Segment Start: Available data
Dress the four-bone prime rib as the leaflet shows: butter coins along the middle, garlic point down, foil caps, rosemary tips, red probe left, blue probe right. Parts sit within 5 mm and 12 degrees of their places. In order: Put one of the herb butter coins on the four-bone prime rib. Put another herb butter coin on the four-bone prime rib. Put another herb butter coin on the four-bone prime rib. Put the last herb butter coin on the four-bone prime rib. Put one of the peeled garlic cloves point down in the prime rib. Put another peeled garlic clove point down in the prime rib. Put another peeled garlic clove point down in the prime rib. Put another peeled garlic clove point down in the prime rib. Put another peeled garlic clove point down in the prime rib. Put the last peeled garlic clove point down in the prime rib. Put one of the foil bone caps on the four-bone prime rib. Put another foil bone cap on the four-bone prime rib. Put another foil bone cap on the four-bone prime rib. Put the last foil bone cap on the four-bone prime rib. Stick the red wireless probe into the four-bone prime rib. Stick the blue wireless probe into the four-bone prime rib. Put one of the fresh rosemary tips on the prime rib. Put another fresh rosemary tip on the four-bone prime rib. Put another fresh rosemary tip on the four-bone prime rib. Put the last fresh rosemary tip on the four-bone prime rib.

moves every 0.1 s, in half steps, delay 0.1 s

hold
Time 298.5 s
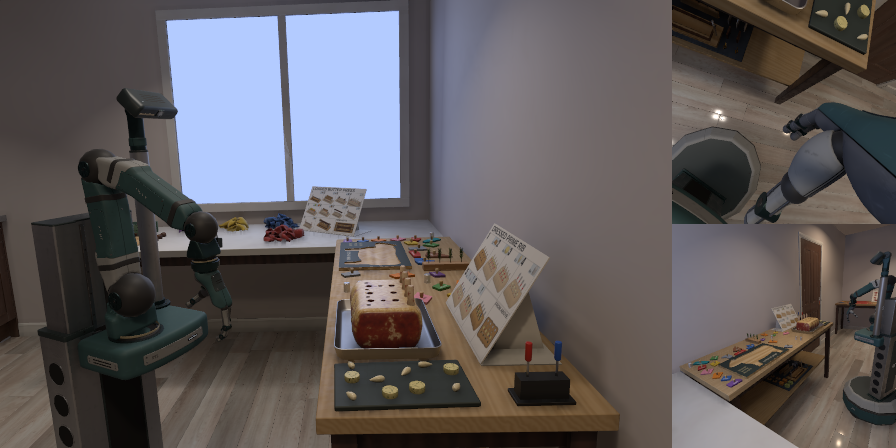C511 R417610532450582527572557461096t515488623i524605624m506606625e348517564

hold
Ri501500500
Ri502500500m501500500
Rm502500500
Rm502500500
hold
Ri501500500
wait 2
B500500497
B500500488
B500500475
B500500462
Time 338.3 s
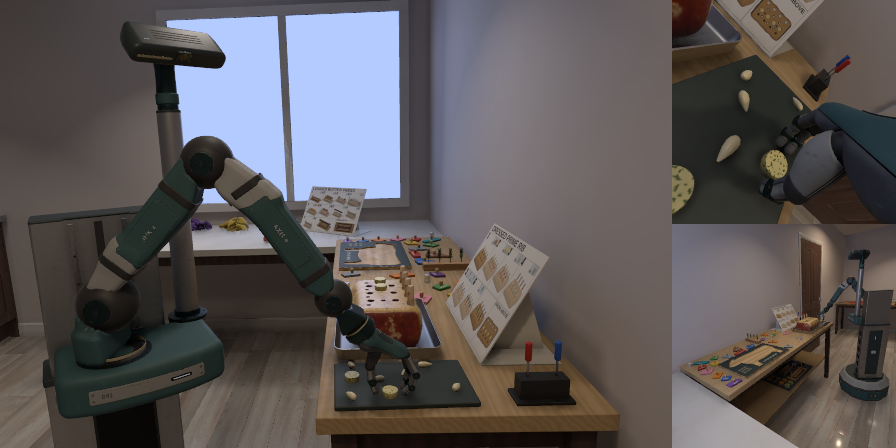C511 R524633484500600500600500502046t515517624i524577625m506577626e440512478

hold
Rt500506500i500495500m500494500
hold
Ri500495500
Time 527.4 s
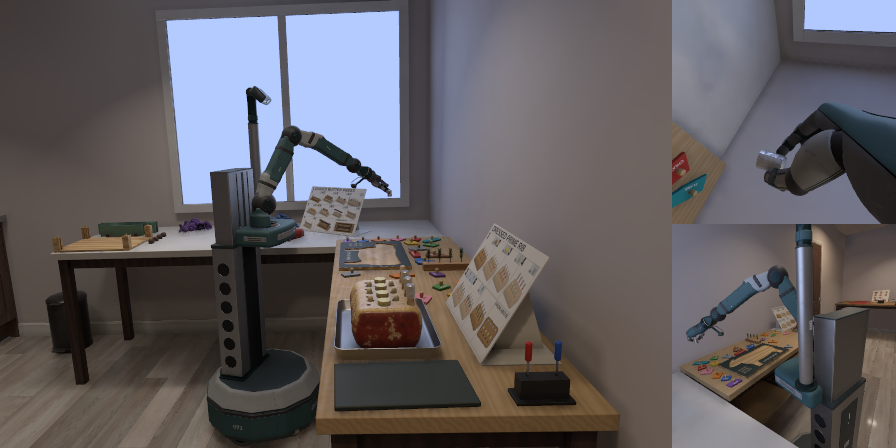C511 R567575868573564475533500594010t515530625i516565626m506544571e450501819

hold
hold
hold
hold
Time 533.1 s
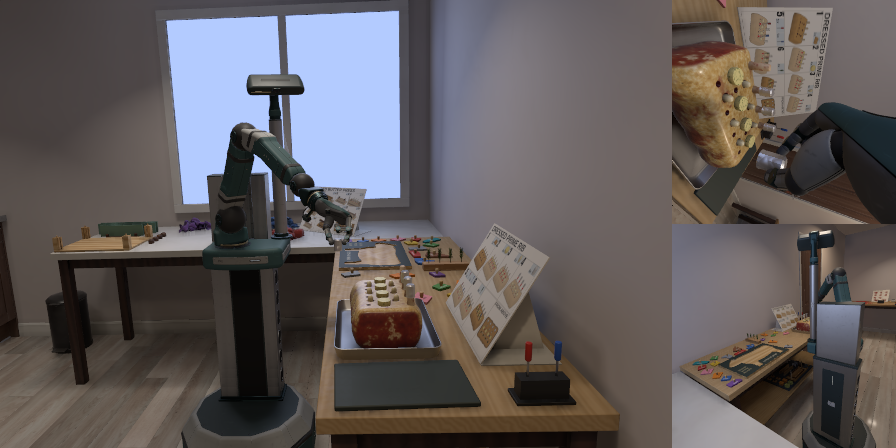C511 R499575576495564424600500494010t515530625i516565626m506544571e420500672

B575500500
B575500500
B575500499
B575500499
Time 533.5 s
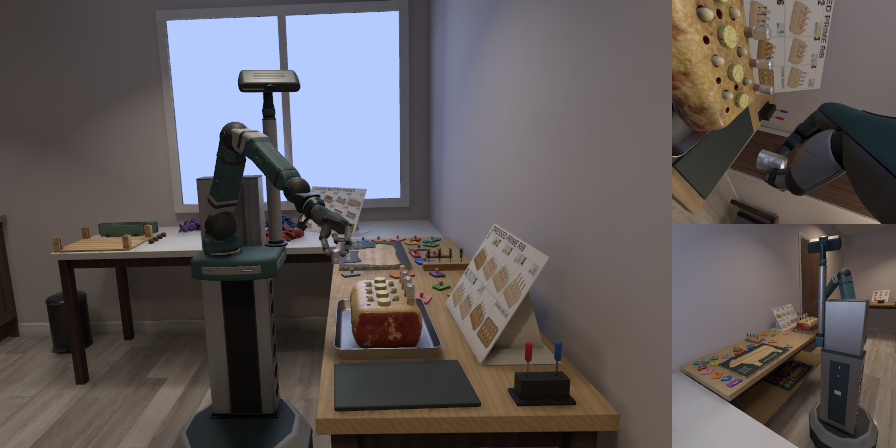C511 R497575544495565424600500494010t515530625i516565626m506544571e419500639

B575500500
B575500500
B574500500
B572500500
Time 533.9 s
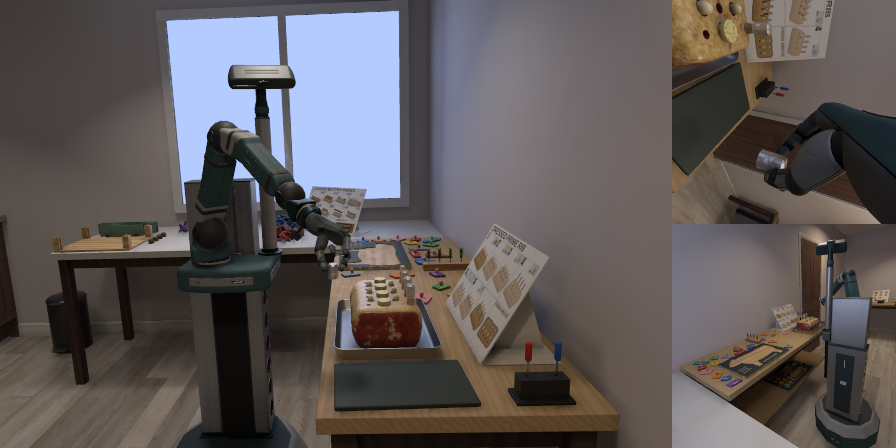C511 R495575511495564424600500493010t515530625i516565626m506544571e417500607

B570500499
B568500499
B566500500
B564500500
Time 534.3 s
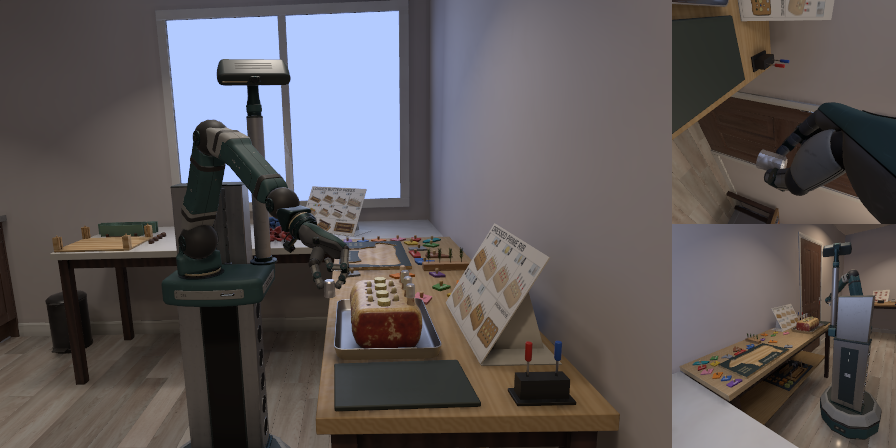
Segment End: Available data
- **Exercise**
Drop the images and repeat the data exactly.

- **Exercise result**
Dress the four-bone prime rib as the leaflet shows: butter coins along the middle, garlic point down, foil caps, rosemary tips, red probe left, blue probe right. Parts sit within 5 mm and 12 degrees of their places. In order: Put one of the herb butter coins on the four-bone prime rib. Put another herb butter coin on the four-bone prime rib. Put another herb butter coin on the four-bone prime rib. Put the last herb butter coin on the four-bone prime rib. Put one of the peeled garlic cloves point down in the prime rib. Put another peeled garlic clove point down in the prime rib. Put another peeled garlic clove point down in the prime rib. Put another peeled garlic clove point down in the prime rib. Put another peeled garlic clove point down in the prime rib. Put the last peeled garlic clove point down in the prime rib. Put one of the foil bone caps on the four-bone prime rib. Put another foil bone cap on the four-bone prime rib. Put another foil bone cap on the four-bone prime rib. Put the last foil bone cap on the four-bone prime rib. Stick the red wireless probe into the four-bone prime rib. Stick the blue wireless probe into the four-bone prime rib. Put one of the fresh rosemary tips on the prime rib. Put another fresh rosemary tip on the four-bone prime rib. Put another fresh rosemary tip on the four-bone prime rib. Put the last fresh rosemary tip on the four-bone prime rib.

moves every 0.1 s, in half steps, delay 0.1 s

hold
Time 298.5 s
C511 R417610532450582527572557461096t515488623i524605624m506606625e348517564

hold
Ri501500500
Ri502500500m501500500
Rm502500500
Rm502500500
hold
Ri501500500
wait 2
B500500497
B500500488
B500500475
B500500462
Time 338.3 s
C511 R524633484500600500600500502046t515517624i524577625m506577626e440512478

hold
Rt500506500i500495500m500494500
hold
Ri500495500
Time 527.4 s
C511 R567575868573564475533500594010t515530625i516565626m506544571e450501819

hold
hold
hold
hold
Time 533.1 s
C511 R499575576495564424600500494010t515530625i516565626m506544571e420500672

B575500500
B575500500
B575500499
B575500499
Time 533.5 s
C511 R497575544495565424600500494010t515530625i516565626m506544571e419500639

B575500500
B575500500
B574500500
B572500500
Time 533.9 s
C511 R495575511495564424600500493010t515530625i516565626m506544571e417500607

B570500499
B568500499
B566500500
B564500500
Time 534.3 s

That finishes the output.